The unitary requirement is not that the rows and columns should sum to one, it is that the rows and columns are orthonormal or, in other words, ##U^\dagger U = 1##.

The mixing matrix for Majorana neutrinos is also unitary, it just has more physical phases. The additional Majorana phases are irrelevant for neutrino oscillation experiments as they are not observable in oscillations. In order to probe them, you need an experiment where the Majorana nature of the neutrinos is manifest, such as neutrinoless double beta decay. It is not that oscillation experiments are not good enough, it is that oscillations as a phenomenon do not depend on the Majorana phases.

I stand corrected. You are, of course correct that I meant to say 3 by 3 and not 4 by 4. And, I was implicitly assuming real values entries which is only to the extent that there are not complex phases, which isn't a perfect assumption. In the real case, orthonormal and sum to one are the same.

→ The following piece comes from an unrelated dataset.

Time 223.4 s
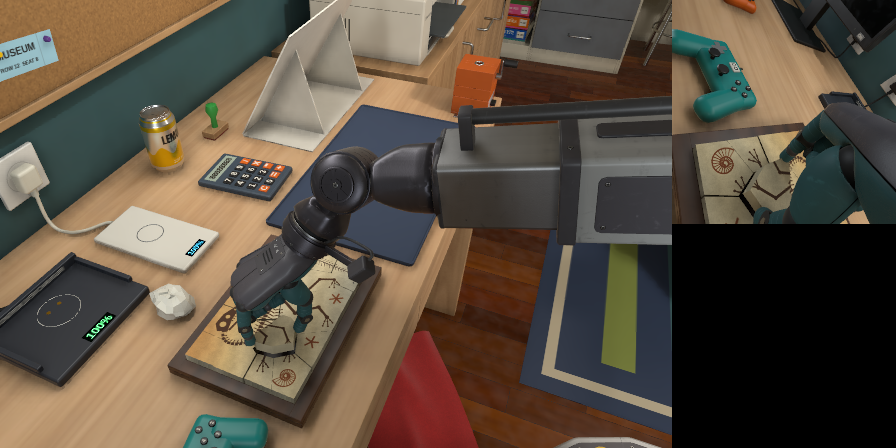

I have previously been told that the mixing matrix for Majorana neutrinos is not unitary, but never understood how that could make sense, so I appreciate your clarification.
 
  • #8
ohwilleke said:
And, I was implicitly assuming real values entries which is only to the extent that there are not complex phases, which isn't a perfect assumption. In the real case, orthonormal and sum to one are the same.
Even in the case of orthogonal matrices, the sum of the rows/columns are not equal to one - the sum of the squares is. This is still not enough to fix the matrix, you also need that the rows/columns are orthogonal to each other.
 

What is the PMNS Matrix parameterization?

The PMNS Matrix parameterization is a mathematical representation of the neutrino mixing matrix, which describes the relationships between the different types of neutrinos. It is named after the scientists who first proposed it: Pontecorvo, Maki, Nakagawa, and Sakata.

Why is the PMNS Matrix parameterization important?

The PMNS Matrix parameterization is important because it helps us understand the properties of neutrinos, which are fundamental particles in the Standard Model of particle physics. It also plays a crucial role in predicting the behavior of neutrinos in experiments and in understanding the origin of matter in the universe.

How is the PMNS Matrix parameterization calculated?

The PMNS Matrix parameterization is calculated using a combination of experimental data and theoretical models. The elements of the matrix are determined by measuring the probabilities of different types of neutrinos transforming into one another, and then fitting these data to theoretical predictions.

What are the implications of the PMNS Matrix parameterization?

The PMNS Matrix parameterization has important implications for our understanding of physics beyond the Standard Model. Any deviations from the predicted values could indicate the existence of new particles or interactions. It also has implications for cosmology, as it affects the evolution of the early universe.

Are there any challenges in studying the PMNS Matrix parameterization?

Yes, there are several challenges in studying the PMNS Matrix parameterization. One challenge is that neutrinos are difficult to detect and measure, making it challenging to obtain accurate experimental data. Another challenge is that the parameters of the matrix are not well constrained, leading to uncertainties in our understanding of neutrino properties. Additionally, the PMNS Matrix parameterization only describes the mixing of three types of neutrinos, but there is evidence that there may be more types, which could complicate the parameterization.